Den 2017-11-24 kl. 20:04, skrev Quentin Liu:

Yes, you could pass the function a list of strings as well. A string is just a list of Chars. The type signature `a` does not restrict the range of types you could pass to the function.
 
That seem strange to me. Wouldn't that mean that i could write the declaration of myOrderFunc as `myOrderFunc :: a -> a -> Ordering` as well? GHCI give me an error on this though so obviously it's wrong. I just don't see why. Why cannot a represent [b]?

Could you copy and paste the error message here?
Sure, the error i get follows
```
exercises.hs:33:13:
    Couldn't match expected type ‘[b0]’ with actual type ‘a’
      ‘a’ is a rigid type variable bound by
          the type signature for myOrderFunc :: a -> a -> Ordering
          at exercises.hs:31:16
    Relevant bindings include
      y :: a (bound at exercises.hs:32:15)
      x :: a (bound at exercises.hs:32:13)
      myOrderFunc :: a -> a -> Ordering (bound at exercises.hs:32:1)
    In the first argument of ‘myLen’, namely ‘x’
    In the first argument of ‘(<)’, namely ‘myLen x’
Failed, modules loaded: none.
```
Attaching the updated exercises.hs for reference.

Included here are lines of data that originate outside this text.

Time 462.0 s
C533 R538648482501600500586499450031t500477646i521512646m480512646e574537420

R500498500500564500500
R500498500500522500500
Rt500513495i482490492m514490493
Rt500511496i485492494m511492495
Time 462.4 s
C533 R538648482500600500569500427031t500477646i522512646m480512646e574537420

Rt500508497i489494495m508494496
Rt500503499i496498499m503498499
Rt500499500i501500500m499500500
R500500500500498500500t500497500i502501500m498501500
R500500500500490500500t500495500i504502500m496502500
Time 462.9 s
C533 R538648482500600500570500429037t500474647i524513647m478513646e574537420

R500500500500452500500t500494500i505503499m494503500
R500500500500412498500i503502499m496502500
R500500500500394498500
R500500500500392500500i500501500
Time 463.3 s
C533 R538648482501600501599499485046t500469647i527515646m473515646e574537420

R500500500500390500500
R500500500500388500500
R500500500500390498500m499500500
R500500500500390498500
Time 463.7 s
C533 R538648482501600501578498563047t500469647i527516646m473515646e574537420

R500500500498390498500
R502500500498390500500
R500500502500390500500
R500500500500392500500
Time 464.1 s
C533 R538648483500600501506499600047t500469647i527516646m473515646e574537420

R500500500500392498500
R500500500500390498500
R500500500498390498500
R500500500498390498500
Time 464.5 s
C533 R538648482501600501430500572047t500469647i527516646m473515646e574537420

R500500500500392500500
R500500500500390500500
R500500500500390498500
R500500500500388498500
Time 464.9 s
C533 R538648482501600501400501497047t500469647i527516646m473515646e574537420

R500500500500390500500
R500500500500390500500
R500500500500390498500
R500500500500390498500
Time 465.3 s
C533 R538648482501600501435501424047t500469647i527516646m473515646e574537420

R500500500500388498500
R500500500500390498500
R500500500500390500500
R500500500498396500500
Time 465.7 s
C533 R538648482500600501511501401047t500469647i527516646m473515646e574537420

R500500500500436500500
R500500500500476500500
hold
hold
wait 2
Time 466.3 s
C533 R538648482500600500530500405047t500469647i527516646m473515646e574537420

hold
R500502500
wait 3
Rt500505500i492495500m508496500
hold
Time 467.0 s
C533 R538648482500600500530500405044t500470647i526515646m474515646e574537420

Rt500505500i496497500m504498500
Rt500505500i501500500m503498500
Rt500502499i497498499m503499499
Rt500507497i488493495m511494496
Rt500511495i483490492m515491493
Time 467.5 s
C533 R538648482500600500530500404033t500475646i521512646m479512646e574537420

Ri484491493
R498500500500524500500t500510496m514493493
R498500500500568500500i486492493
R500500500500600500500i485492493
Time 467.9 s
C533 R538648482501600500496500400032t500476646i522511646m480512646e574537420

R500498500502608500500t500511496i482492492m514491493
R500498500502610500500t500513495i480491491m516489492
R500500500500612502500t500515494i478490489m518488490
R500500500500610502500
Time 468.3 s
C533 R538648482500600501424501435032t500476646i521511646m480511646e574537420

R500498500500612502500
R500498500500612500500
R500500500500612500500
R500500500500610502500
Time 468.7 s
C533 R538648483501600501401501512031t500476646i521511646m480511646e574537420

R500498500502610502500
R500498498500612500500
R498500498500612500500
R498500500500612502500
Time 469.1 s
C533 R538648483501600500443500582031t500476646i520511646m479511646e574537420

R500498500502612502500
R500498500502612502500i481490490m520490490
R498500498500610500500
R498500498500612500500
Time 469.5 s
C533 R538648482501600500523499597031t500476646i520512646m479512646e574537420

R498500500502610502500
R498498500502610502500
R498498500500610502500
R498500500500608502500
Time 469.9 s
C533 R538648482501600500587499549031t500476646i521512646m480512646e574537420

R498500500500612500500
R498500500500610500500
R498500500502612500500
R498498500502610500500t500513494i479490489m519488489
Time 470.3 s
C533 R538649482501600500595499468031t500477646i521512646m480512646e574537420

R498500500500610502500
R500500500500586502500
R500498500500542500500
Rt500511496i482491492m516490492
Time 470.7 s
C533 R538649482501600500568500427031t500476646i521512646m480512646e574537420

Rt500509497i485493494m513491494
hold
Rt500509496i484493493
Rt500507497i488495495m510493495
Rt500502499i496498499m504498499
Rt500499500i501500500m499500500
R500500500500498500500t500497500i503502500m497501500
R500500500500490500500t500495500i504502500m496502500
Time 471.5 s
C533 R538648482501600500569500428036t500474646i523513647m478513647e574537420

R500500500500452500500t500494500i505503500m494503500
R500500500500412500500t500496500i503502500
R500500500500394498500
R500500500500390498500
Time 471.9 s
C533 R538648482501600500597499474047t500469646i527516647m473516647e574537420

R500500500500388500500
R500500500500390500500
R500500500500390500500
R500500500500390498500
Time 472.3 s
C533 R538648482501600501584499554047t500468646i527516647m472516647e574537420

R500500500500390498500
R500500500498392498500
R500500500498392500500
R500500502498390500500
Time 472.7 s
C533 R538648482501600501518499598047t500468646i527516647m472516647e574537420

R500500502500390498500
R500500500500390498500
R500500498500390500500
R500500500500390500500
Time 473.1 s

I'm still not very good at interpreting Haskell's error messages, they are quite cryptic to me. My interpretation/guess of the above is that my `a` is too 'wide' or how you express it. Haskell seem to expect some form of list. Most likely since i want a length and lists are perhaps everything in Haskell that can produce a length. I've hardly scratched the surface of what i imagine is Haskell so i cannot say anything for sure yet.


The way I use to think about type signature is, when you trying to substitute type variables such as `a`, substitute it into a concrete type that you are working with.
I'm having a hard time understanding your way of thinking about type signatures. Could you perhaps elaborate a bit more on it?